WESTBURY, N.Y., May 7, 2021 /PRNewswire/ -- ACRES Commercial Realty Corp. (NYSE:ACR) (the "Company") announced that its newly formed subsidiaries, ACRES Commercial Realty 2021-FL1 Issuer, Ltd. (the "Issuer") and ACRES Commercial Realty 2021-FL1 Co-Issuer, LLC (together with the Issuer, the "Co-Issuers"), will issue $675.2 million of non-recourse, floating-rate notes ("Offered Notes," the "Securities" or the "Offering") at a weighted average cost of the one-month London Interbank Offered Rate ("LIBOR")+149 basis points.
Mark Fogel, President and CEO of the Company, stated, "We are very pleased with the execution of our first managed CLO. We believe our origination pipeline will allow us to take full advantage of the transaction's reinvestment features, and our experienced asset management team will provide the support and oversight for the deal."
The Offered Notes include:
- $431.4 million of Class A Notes, which were rated Aaa(sf) by Moody's Investors Service, Inc., and AAA(sf) by DBRS, Inc.("DBRS Morningstar") and will be issued at a coupon of LIBOR+120 basis points;
- $100.3 million of Class A-S Notes, which were rated AAA(sf) by DBRS Morningstar and will be issued at a coupon of LIBOR+160 basis points;
- $37.1 million of Class B Notes, which were rated AA(low)(sf) by DBRS Morningstar and will be issued at a coupon of LIBOR+180 basis points;
- $43.1 million of Class C Notes, which were rated A(low)(sf) by DBRS Morningstar and will be issued at a coupon of LIBOR+200 basis points;
- $50.2 million of Class D Notes, which were rated BBB(sf) by DBRS Morningstar and will be issued at a coupon of LIBOR+265 basis points; and
- $13.0 million of Class E Notes, which were rated BBB(low)(sf) by DBRS Morningstar and will be issued at a coupon of LIBOR+310 basis points.

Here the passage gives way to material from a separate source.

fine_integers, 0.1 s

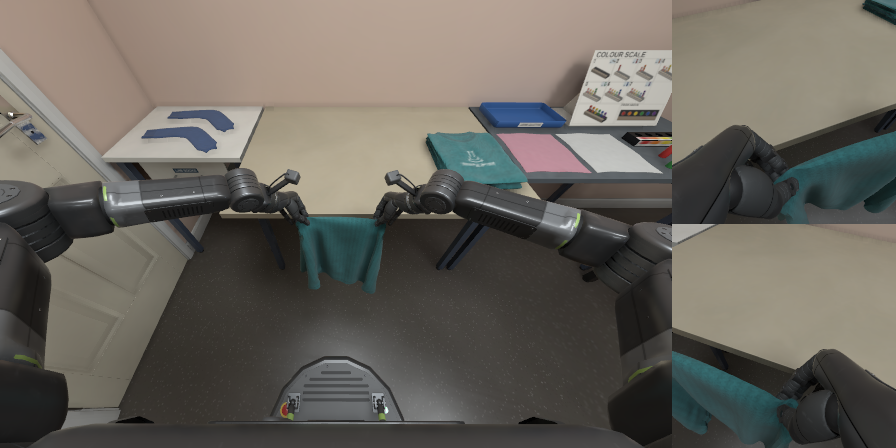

The transaction is expected to close by May 12, 2021, subject to satisfaction of customary closing conditions. As of the cut-off date the Offered Notes are collateralized (i) by floating-rate commercial real estate first mortgage loans and participations in first mortgage loans originated or acquired by the Company with an aggregate outstanding principal balance of approximately $802.6 million (inclusive of one delayed close loan totaling approximately $34 million). The transaction has also been structured with a 24-month reinvestment period during which the Issuer will be permitted to use principal proceeds to acquire additional mortgage loans and participations in mortgage loans that satisfy certain eligibility criteria. The Company will retain the Class F and Class G subordinated notes and the preferred shares in the transaction.
The Securities will not be registered under the Securities Act of 1933, as amended (the "Securities Act"), and may not be publicly offered or sold in the United States absent registration or an applicable exemption from registration requirements. The Offering was made privately in transactions exempt from the registration requirements of the Securities Act. This press release is not an offer to sell any securities of the Company or the Co-Issuers and is not a solicitation of an offer to buy such securities. This press release includes statements that may constitute forward-looking statements within the meaning of the Private Securities Litigation Reform Act of 1995. Such forward-looking statements are subject to a variety of known and unknown risks, uncertainties and other factors that are difficult to predict, many of which are beyond management's control.
Factors that can affect future results are discussed in the documents filed by the Company from time to time with the Securities and Exchange Commission.